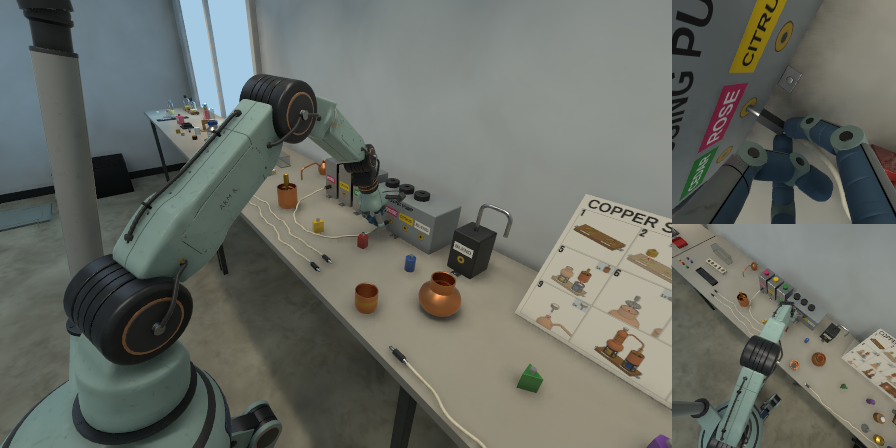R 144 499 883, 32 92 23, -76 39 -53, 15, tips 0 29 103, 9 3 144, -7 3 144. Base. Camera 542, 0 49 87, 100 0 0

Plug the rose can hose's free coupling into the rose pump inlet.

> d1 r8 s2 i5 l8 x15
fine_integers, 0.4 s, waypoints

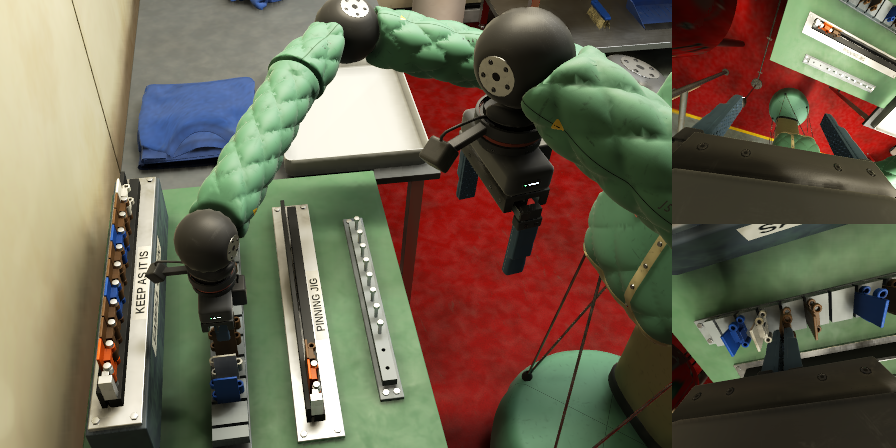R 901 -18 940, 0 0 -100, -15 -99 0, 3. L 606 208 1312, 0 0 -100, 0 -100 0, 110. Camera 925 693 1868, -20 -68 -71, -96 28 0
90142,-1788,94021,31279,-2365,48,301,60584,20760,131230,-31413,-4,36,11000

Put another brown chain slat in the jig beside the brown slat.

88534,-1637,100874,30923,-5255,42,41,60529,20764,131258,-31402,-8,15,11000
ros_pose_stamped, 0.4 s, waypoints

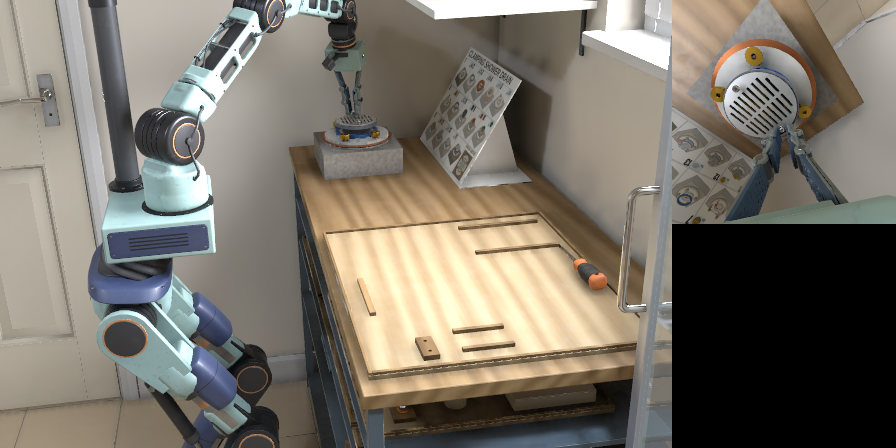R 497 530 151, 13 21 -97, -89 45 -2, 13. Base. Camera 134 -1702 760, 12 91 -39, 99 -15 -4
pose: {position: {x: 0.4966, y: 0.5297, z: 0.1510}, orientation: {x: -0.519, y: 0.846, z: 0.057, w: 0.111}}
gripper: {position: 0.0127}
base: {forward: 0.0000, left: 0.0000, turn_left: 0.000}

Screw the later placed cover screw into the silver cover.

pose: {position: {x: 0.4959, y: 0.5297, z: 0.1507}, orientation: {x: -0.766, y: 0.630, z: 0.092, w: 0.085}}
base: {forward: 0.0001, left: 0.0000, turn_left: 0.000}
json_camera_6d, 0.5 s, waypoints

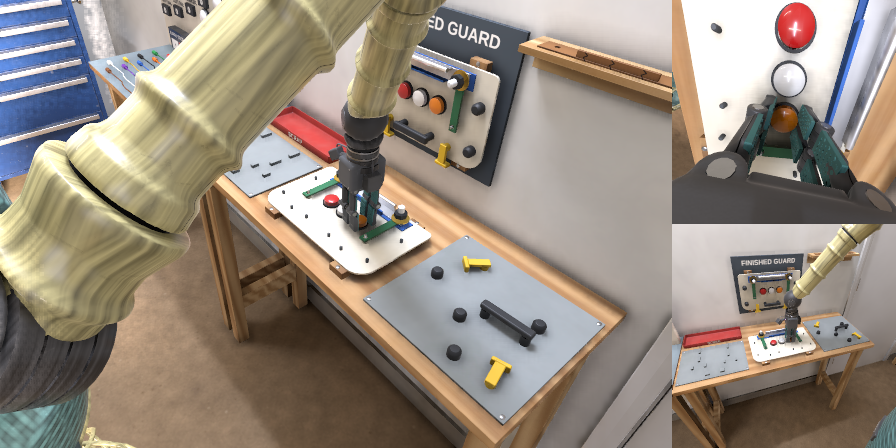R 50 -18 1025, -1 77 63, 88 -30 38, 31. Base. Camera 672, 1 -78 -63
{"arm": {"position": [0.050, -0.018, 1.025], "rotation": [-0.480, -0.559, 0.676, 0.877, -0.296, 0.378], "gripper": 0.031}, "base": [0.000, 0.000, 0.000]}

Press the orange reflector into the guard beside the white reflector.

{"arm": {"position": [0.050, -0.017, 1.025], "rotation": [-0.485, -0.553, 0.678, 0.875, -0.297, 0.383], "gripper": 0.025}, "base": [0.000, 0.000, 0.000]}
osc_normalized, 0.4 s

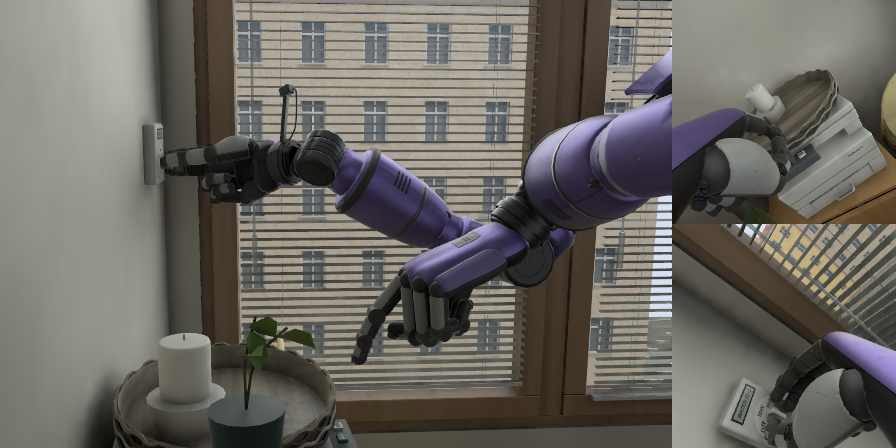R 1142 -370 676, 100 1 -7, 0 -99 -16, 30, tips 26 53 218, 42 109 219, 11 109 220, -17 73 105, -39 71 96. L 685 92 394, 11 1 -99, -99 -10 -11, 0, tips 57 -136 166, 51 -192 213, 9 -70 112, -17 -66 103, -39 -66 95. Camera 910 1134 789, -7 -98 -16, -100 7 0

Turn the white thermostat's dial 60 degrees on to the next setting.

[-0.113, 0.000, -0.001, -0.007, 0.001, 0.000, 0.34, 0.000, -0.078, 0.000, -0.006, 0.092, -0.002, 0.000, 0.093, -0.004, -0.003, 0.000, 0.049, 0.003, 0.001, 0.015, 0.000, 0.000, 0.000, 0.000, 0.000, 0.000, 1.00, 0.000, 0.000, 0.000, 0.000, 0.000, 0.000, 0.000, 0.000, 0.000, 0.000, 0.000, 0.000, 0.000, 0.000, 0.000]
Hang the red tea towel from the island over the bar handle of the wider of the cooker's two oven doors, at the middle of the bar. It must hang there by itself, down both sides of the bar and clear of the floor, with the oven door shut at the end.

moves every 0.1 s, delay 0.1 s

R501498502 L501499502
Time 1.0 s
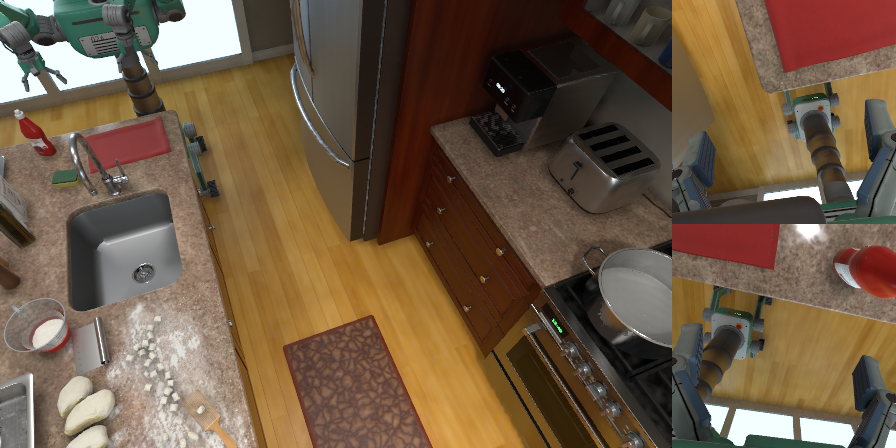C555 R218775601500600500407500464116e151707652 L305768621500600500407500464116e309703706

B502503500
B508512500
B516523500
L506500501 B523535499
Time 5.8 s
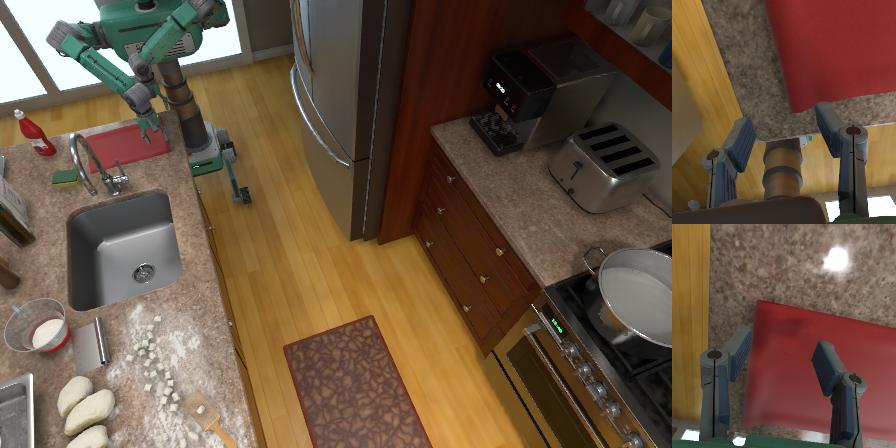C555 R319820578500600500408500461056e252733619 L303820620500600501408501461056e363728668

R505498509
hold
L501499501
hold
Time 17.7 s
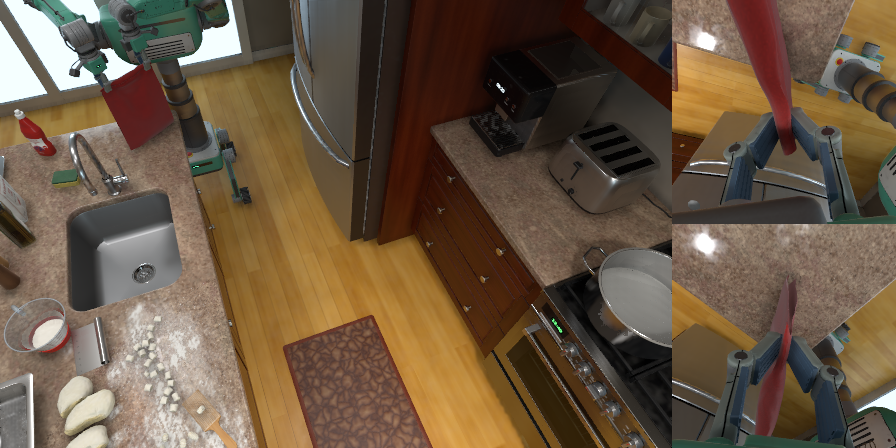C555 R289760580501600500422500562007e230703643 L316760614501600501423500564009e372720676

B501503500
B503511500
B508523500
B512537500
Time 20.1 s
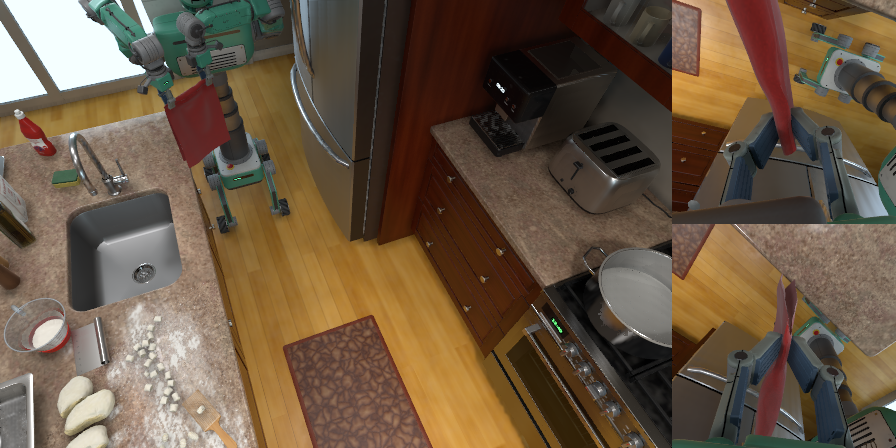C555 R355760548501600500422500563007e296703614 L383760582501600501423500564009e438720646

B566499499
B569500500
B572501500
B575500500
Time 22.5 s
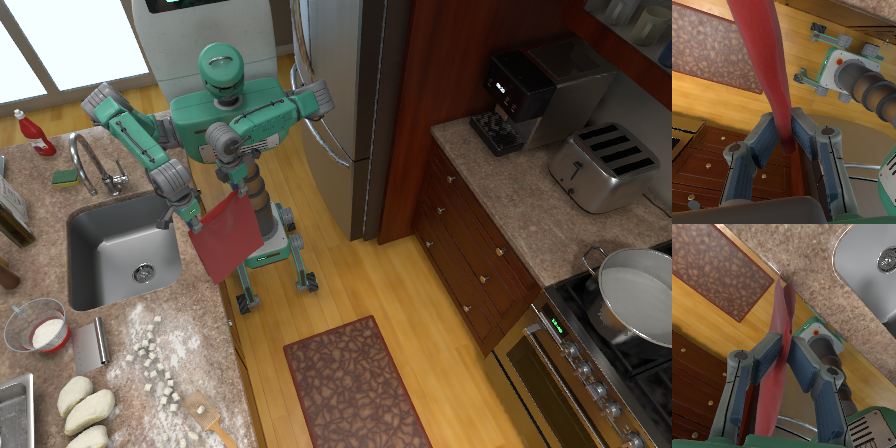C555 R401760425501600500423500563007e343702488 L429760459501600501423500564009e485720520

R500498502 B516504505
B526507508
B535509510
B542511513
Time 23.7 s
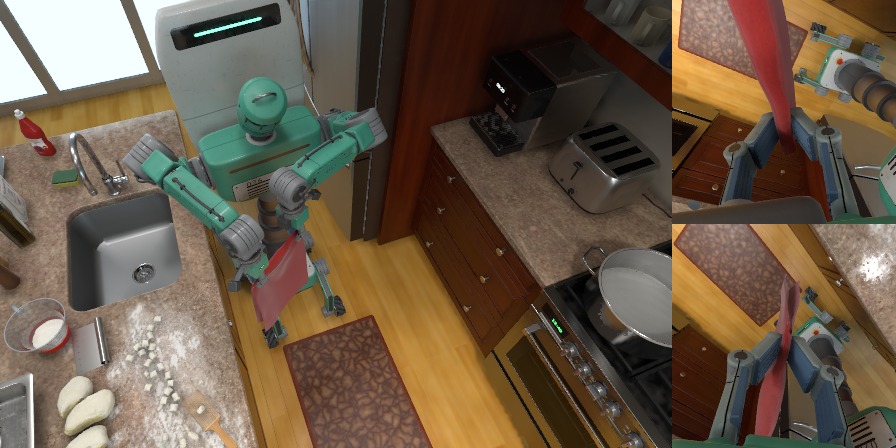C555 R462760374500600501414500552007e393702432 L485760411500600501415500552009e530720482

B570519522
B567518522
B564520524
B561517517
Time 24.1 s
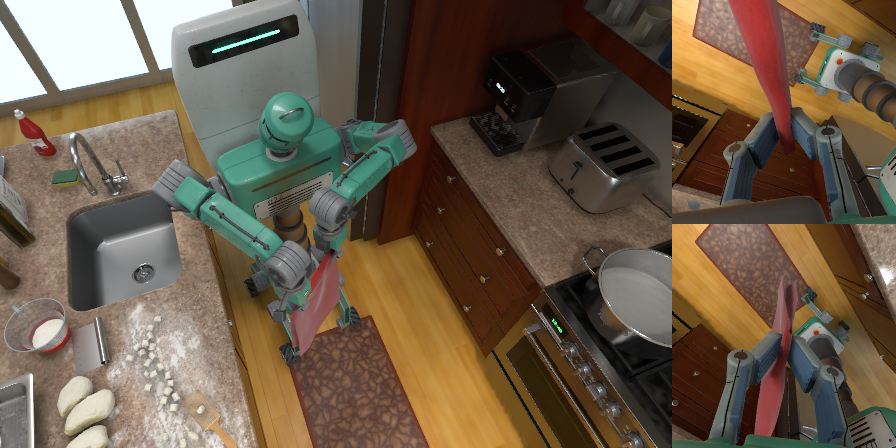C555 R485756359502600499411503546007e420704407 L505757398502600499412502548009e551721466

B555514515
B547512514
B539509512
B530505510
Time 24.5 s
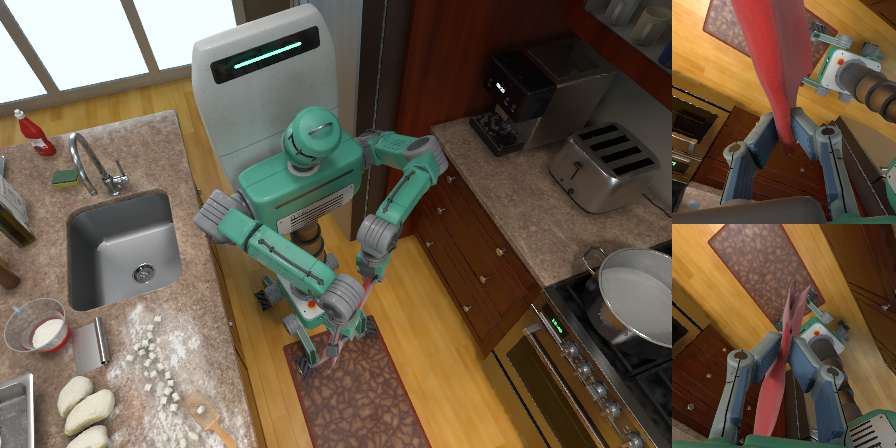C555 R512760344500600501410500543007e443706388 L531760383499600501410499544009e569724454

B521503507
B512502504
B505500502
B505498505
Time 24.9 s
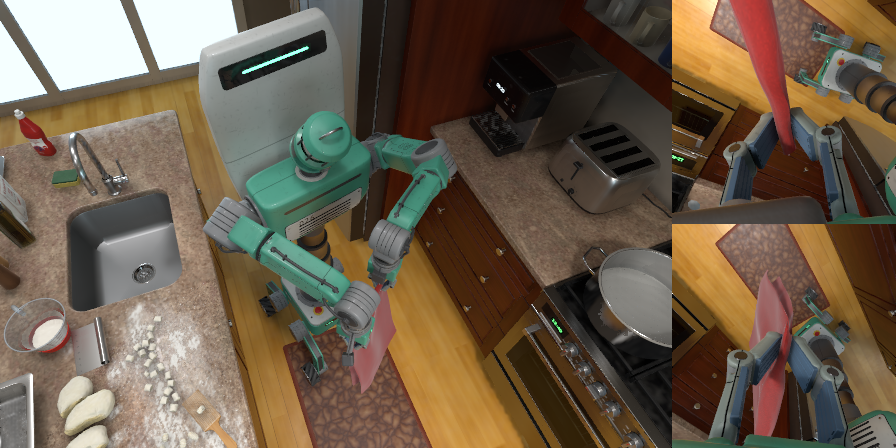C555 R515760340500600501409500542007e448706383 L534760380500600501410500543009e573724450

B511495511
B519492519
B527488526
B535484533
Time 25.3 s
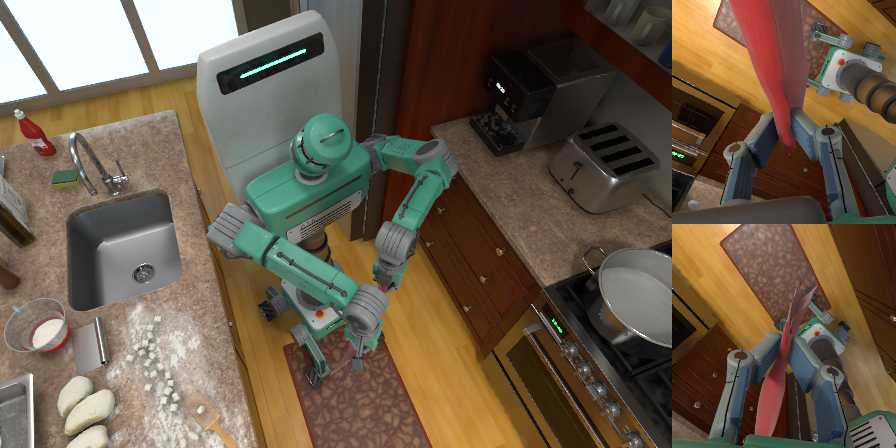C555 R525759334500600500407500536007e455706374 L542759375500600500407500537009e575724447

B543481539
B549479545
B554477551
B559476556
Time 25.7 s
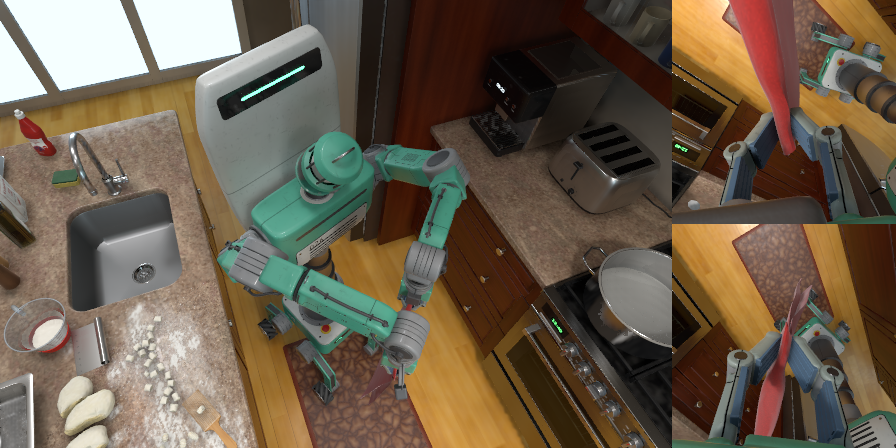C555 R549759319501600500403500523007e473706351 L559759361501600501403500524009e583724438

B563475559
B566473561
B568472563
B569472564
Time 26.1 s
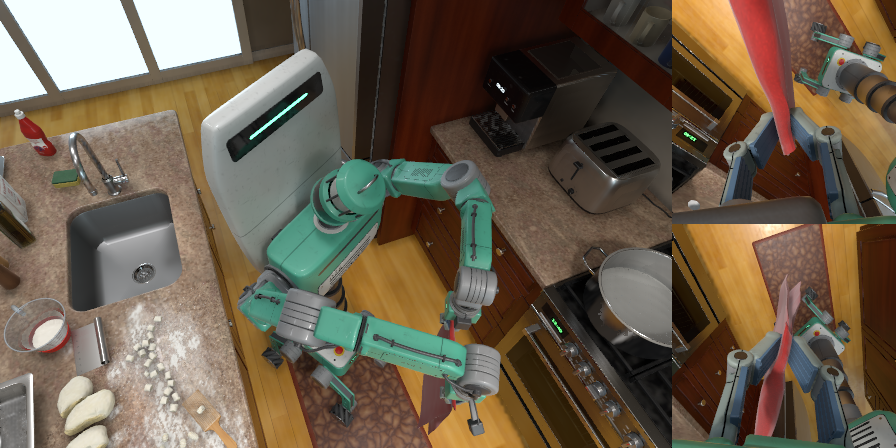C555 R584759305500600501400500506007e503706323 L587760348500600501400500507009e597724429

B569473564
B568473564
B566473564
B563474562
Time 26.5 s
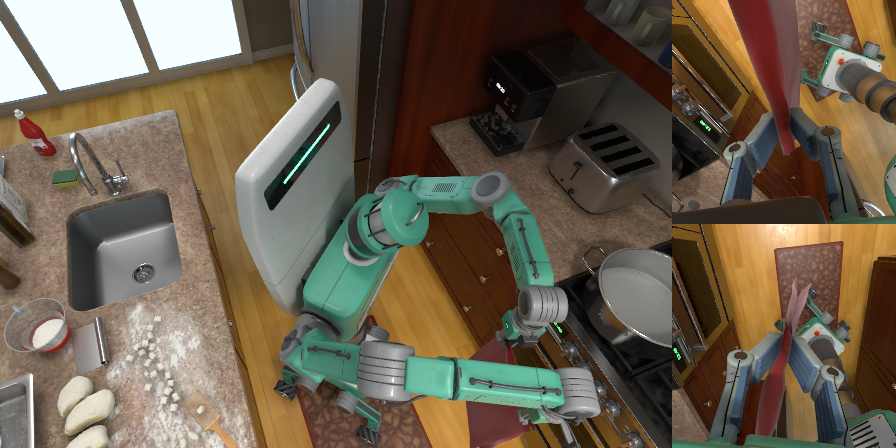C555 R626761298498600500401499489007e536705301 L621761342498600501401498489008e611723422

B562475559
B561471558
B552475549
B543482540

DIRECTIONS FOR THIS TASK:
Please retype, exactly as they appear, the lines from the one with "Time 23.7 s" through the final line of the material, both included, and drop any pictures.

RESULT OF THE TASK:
Time 23.7 s
C555 R462760374500600501414500552007e393702432 L485760411500600501415500552009e530720482

B570519522
B567518522
B564520524
B561517517
Time 24.1 s
C555 R485756359502600499411503546007e420704407 L505757398502600499412502548009e551721466

B555514515
B547512514
B539509512
B530505510
Time 24.5 s
C555 R512760344500600501410500543007e443706388 L531760383499600501410499544009e569724454

B521503507
B512502504
B505500502
B505498505
Time 24.9 s
C555 R515760340500600501409500542007e448706383 L534760380500600501410500543009e573724450

B511495511
B519492519
B527488526
B535484533
Time 25.3 s
C555 R525759334500600500407500536007e455706374 L542759375500600500407500537009e575724447

B543481539
B549479545
B554477551
B559476556
Time 25.7 s
C555 R549759319501600500403500523007e473706351 L559759361501600501403500524009e583724438

B563475559
B566473561
B568472563
B569472564
Time 26.1 s
C555 R584759305500600501400500506007e503706323 L587760348500600501400500507009e597724429

B569473564
B568473564
B566473564
B563474562
Time 26.5 s
C555 R626761298498600500401499489007e536705301 L621761342498600501401498489008e611723422

B562475559
B561471558
B552475549
B543482540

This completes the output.